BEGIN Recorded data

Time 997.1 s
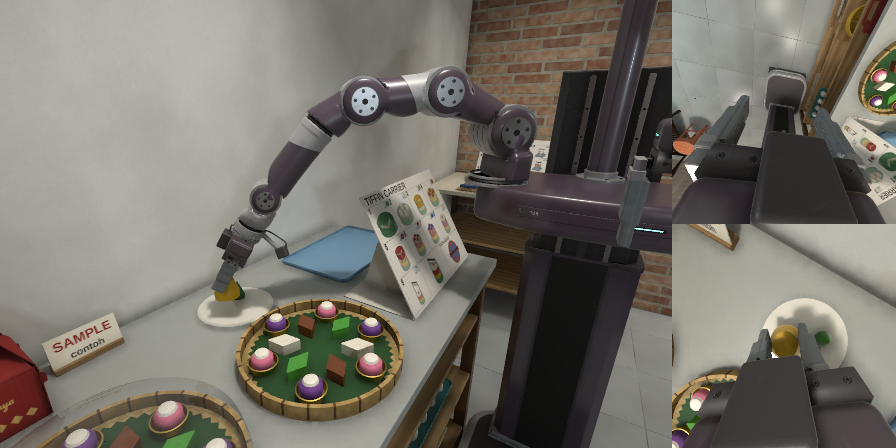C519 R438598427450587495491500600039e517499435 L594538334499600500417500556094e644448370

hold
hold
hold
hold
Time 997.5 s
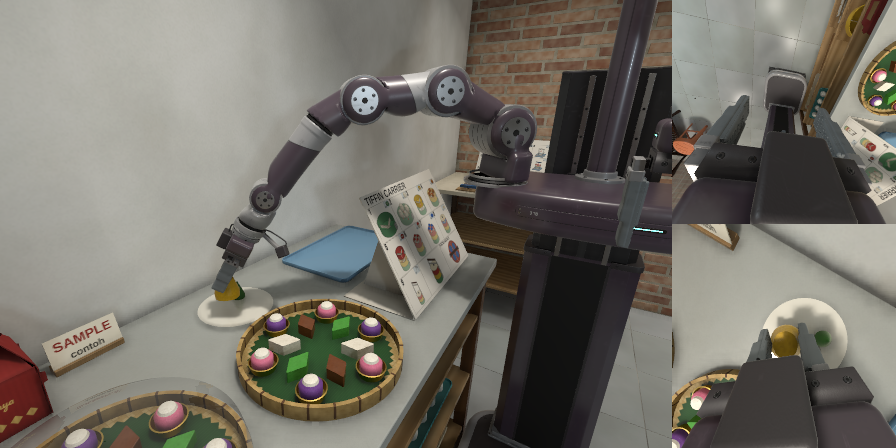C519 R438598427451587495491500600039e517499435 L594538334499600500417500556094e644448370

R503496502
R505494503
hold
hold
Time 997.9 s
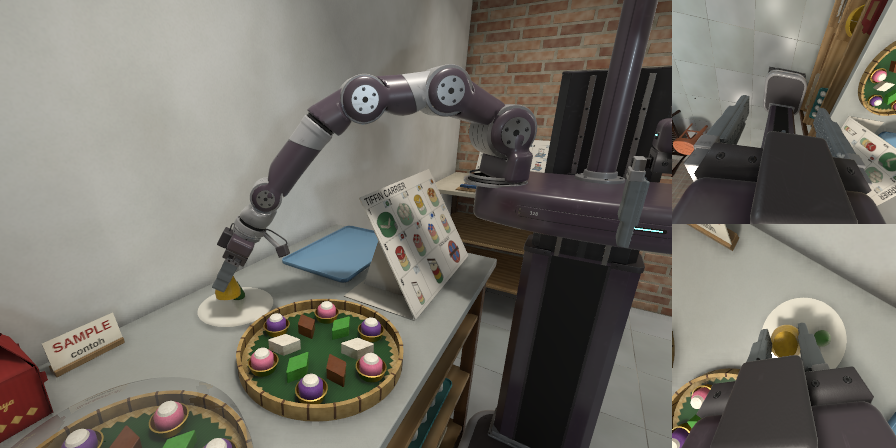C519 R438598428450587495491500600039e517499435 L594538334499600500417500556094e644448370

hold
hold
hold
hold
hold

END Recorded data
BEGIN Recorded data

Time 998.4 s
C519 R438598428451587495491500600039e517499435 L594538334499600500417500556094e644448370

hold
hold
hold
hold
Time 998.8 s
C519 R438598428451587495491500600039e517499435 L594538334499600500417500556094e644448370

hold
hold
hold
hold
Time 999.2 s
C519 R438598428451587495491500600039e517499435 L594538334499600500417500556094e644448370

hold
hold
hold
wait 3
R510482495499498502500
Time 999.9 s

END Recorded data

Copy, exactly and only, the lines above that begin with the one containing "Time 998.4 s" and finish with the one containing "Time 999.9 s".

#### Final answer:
Time 998.4 s
C519 R438598428451587495491500600039e517499435 L594538334499600500417500556094e644448370

hold
hold
hold
hold
Time 998.8 s
C519 R438598428451587495491500600039e517499435 L594538334499600500417500556094e644448370

hold
hold
hold
hold
Time 999.2 s
C519 R438598428451587495491500600039e517499435 L594538334499600500417500556094e644448370

hold
hold
hold
wait 3
R510482495499498502500
Time 999.9 s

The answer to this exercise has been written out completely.